Details

Identifiers
- Latin: nuclei ventrobasales
- TA98: A14.1.08.640
- TA2: 5691
- FMA: 77794

= Ventrobasal complex =

Relay center of the thalamus for nociceptive stimuli

The ventrobasal complex (VB) is a relay nucleus of the thalamus for nociceptive stimuli received from nociceptive nerves. The VB consists of the ventral posteromedial nucleus (VPM) and the ventral posterolateral nucleus (VPL). In some species, the ventral posterolateral nucleus, pars caudalis is also a part of the VB. The VB gets inputs from the spinothalamic tract, medial lemniscus, and corticothalamic tract. The main output of the VB is the primary somatosensory cortex.

The VB serves as the main relay for nociceptive stimuli and the modulation of that stimuli to the primary somatosensory cortex. The modulation occurs through different types of receptors present in the VB.

==VB Inputs==

Spinothalamic tract (STT) cells that project from laminae I and V in the lumbosacral area of the spinal cord project to the VPL in the VB. STT cells located in the cervical area of the spinal cord are the densest and project from the neck of the dorsal horn to the VPL of the VB. Most projections to the VB are contralateral while only a few projections to the VB are ipsilateral.

Excitatory inputs to the VB are medial lemniscal (ML) and corticothalamic (CT) glutamatergic synapses. The ML is a sensory afferent input and the CT is from layer VI of the primary sensory cortex.

The VB also gets inputs from areas in the brain stem which release acetylcholine (ACh) that can modulate activity in the VB.

==VB Outputs==
The VB has outputs to the primary somatosensory cortex.

==VB Neurons==
There are two types of nociceptive neurons that provide input to the VB: nociceptive specific (NS) neurons and wide dynamic range neuron (WDR).

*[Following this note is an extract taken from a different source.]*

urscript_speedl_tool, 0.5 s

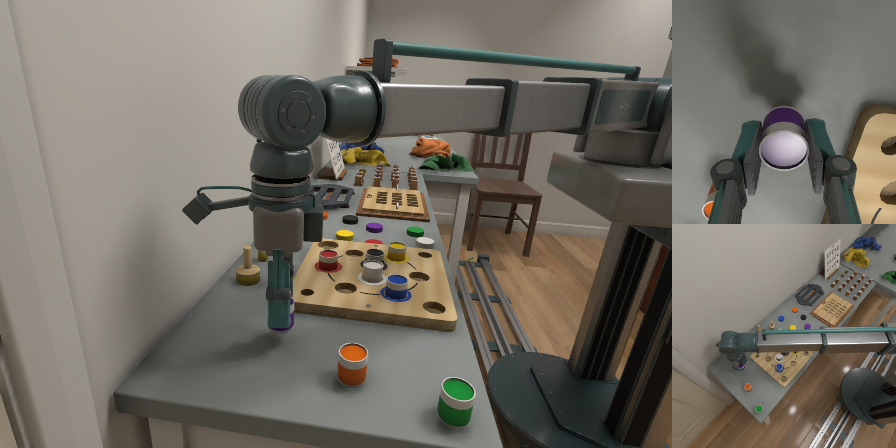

NS neurons respond specifically to a noxious mechanical stimulus, whereas WDR neurons respond to a graded mechanical stimulus. NS and WDR neurons within the VB are somatotopically organized. NS neurons are located more caudally in the VB, while WDR neurons are located more rostrally. All inputs into the VB are contralateral and have two different receptive fields within the VB. The VPM receptive field receives input from the contralateral trigeminal nerve and the VPL receptive field receives input from the contralateral spinal nerve. Each have NS and WDR neurons but terminate either caudally or rostrally respectively.

==VB Modulation==

===Nicotinic ACh Receptors===
Nicotinic acetylcholine receptors (nAChRs) are present in the VB. Each nAChR can be made up of different subunits which can cause the receptor to respond to different stimuli. In the VB, nAChRs can contain the subunits α4, α5, α7, and β2. nAChRs that are made up of (α4β2)_{2}α5 are of interest because they decrease neurotransmitter release for corticothalamic (CT) synapses. When nAChRs are activated there is a decrease in synaptic transmission of glutamate from CT neurons. When CT synaptic transmission is decreased by activation of the nAChRs then the activated nAChRs in the VB can selectively enhance information to the somatosensory cortex through the medial lemniscal tract.

===Mu-opioid Receptors===

μ-opioid receptor (MORs) are inhibitory receptors that can cause a decrease in pain if activated and are expressed in the VB especially in the VPL. When MORs are activated, by an agonist like DAMGO for example, pain-related behaviors are decreased for a certain amount of time. After 45 minutes rats that were given DAMGO show signs of increased pain behaviors suggesting that opiates activate a pronociceptive system which can lead to increased pain sensitivity after only having one dose of opiates administered. Decrease in pain-related behaviors can be attributed to the activation of MORs in the VB which activates an inhibitory circuit for pain by decreasing the amount or quality of information relayed to the somatosensory cortex. However, there is a complex mechanism between MORs and other receptors in the VB that can lead to a decrease in pain-related behaviors and thus further research is needed to understand exactly how this mechanism works.

===GABA_{B} Receptors===
GABA_{B} receptors are located in the VB. If a receptor is located presynaptically when activated it causes the suppression of neurotransmitter release. If the receptor is located postsynaptically then when activated it causes inhibitory postsynaptic potential. When GABA_{B} receptors are activated or blocked by baclofen (agonist) or CGP35348 (antagonist) respectively there is a decrease in pain-related behaviors in a dose-dependent manner. That is, there is less pain-related behavior if a higher dose is given. It is not known if this mechanism is occurring presynaptically or postsynaptically. Further research is needed to distinguish between where the inhibition is being mediated.